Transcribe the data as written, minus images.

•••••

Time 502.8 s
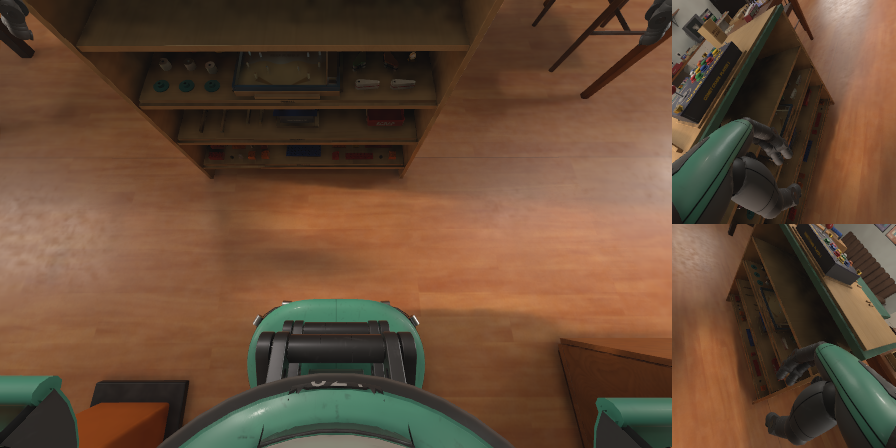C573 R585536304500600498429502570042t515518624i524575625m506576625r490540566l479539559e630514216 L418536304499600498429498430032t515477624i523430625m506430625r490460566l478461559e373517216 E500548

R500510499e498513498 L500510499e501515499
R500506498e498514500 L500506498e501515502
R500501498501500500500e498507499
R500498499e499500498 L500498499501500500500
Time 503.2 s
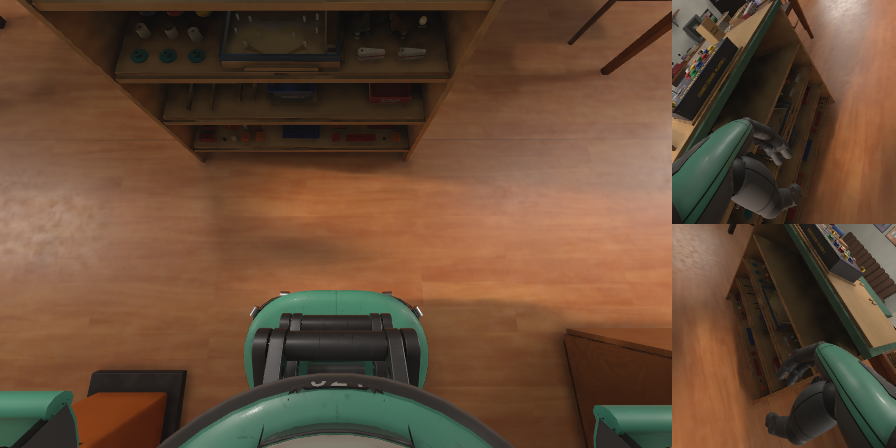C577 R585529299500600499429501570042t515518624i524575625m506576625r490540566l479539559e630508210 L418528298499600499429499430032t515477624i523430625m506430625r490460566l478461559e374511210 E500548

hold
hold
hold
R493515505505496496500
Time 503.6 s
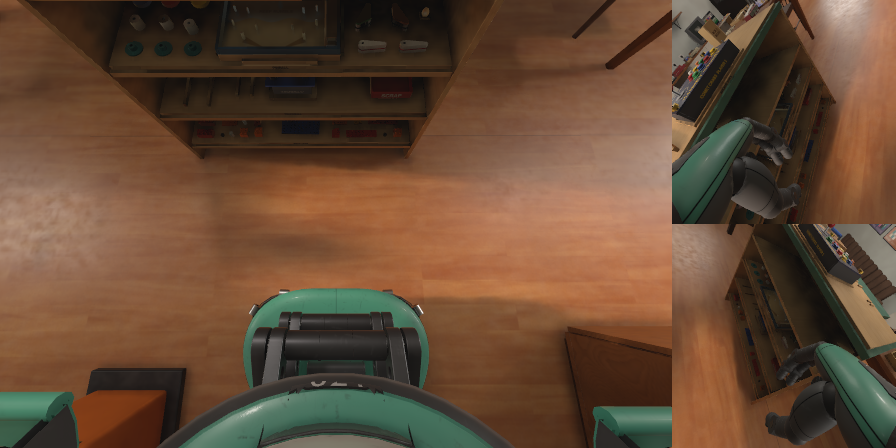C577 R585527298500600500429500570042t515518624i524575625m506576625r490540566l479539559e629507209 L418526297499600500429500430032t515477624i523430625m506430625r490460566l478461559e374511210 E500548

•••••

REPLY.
Time 502.8 s
C573 R585536304500600498429502570042t515518624i524575625m506576625r490540566l479539559e630514216 L418536304499600498429498430032t515477624i523430625m506430625r490460566l478461559e373517216 E500548

R500510499e498513498 L500510499e501515499
R500506498e498514500 L500506498e501515502
R500501498501500500500e498507499
R500498499e499500498 L500498499501500500500
Time 503.2 s
C577 R585529299500600499429501570042t515518624i524575625m506576625r490540566l479539559e630508210 L418528298499600499429499430032t515477624i523430625m506430625r490460566l478461559e374511210 E500548

hold
hold
hold
R493515505505496496500
Time 503.6 s
C577 R585527298500600500429500570042t515518624i524575625m506576625r490540566l479539559e629507209 L418526297499600500429500430032t515477624i523430625m506430625r490460566l478461559e374511210 E500548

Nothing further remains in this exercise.